Liat Olenick, an elementary school teacher, MORE-UFT member and Indivisible Nation BK co-president said: “Our children should come first. The Governor and the Mayor’s proposed cuts to public schools during a moment of profound collective loss and trauma are both unjust and unnecessary. The Governor should reverse his proposed statewide cuts to public education and instead levy moderate taxes on New York’s ultra-wealthy, and the Mayor should cut extraneous DOE contracts, and freeze funding for the NYPD instead of slashing fair student funding and hiring.” 

“As  a parent of a high school student, I understand first -hand the importance of summer activities for my children.  It’s unconscionable that the Mayor wants to cut $49 million to the summer youth employment program. Without these programs, kids like mine won’t be able to gain skills, experiences, and real wages. These programs are a much needed lifeline for parents like me.  I'm proud to stand with my fellow parents to urge the Mayor to  cut contracts and save summer programs for children like mine,” said Naila Rosario, President of NYC Kids PAC.

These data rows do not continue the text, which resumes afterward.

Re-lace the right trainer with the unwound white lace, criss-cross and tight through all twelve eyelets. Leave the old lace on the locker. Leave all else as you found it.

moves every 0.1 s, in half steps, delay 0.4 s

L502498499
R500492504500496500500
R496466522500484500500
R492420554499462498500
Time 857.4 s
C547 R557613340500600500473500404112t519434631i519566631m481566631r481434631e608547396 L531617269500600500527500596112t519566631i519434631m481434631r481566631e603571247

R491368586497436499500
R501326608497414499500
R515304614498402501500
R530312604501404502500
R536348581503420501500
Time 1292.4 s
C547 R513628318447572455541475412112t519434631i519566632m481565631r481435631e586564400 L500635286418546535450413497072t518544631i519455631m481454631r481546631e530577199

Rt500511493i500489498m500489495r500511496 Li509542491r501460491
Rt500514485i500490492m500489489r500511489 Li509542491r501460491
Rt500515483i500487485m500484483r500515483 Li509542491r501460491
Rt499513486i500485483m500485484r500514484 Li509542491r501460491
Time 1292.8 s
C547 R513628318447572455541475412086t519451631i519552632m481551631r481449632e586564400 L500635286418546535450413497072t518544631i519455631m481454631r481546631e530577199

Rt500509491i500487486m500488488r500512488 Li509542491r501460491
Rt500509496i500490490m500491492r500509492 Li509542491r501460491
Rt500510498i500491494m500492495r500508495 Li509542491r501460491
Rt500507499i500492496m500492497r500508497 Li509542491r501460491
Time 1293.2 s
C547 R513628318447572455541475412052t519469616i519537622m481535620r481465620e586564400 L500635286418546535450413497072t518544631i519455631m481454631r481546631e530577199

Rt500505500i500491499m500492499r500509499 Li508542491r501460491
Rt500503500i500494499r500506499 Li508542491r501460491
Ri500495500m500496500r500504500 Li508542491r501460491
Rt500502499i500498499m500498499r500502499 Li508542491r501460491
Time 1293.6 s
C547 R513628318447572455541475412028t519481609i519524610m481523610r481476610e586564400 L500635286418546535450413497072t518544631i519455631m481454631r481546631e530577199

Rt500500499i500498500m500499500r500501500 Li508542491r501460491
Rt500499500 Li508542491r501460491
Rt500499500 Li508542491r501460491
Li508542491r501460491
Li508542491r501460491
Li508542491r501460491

Kaliris Salas Ramirez of CEC 4 and NYC Opt out said, “These budget cuts imposed by Cuomo and DeBlasio are downright abusive to our school communities.  Schools in East Harlem are owed millions of dollars that could finance full arts programming, counselors and social workers that can support our students in their transition back to school; now that will be impossible. We need to divest from these corporations, including testing companies, that just continue to create metrics that marginalize our most vulnerable students to invest in our schools and protect our students.”   
Maria Bautista of the Alliance for Quality Education concluded, "Mayor de Blasio's proposed cuts to education are unconscionable and disastrous. The mayor was quoted saying ‘Next school year will have to be the greatest academic school year the city will ever have because everyone is going to be playing catch up,’  yet we know with this budget students will come back to less resources, academic supports,  larger class sizes and limited social and emotional supports. NYC must avoid making any cuts to our schools. We demand they take a look at wasteful contracts, make equitable changes to the Fair Student Funding formula  and divest from other city agencies, like the NYPD. NYC students will be harmed if this immoral budget passes."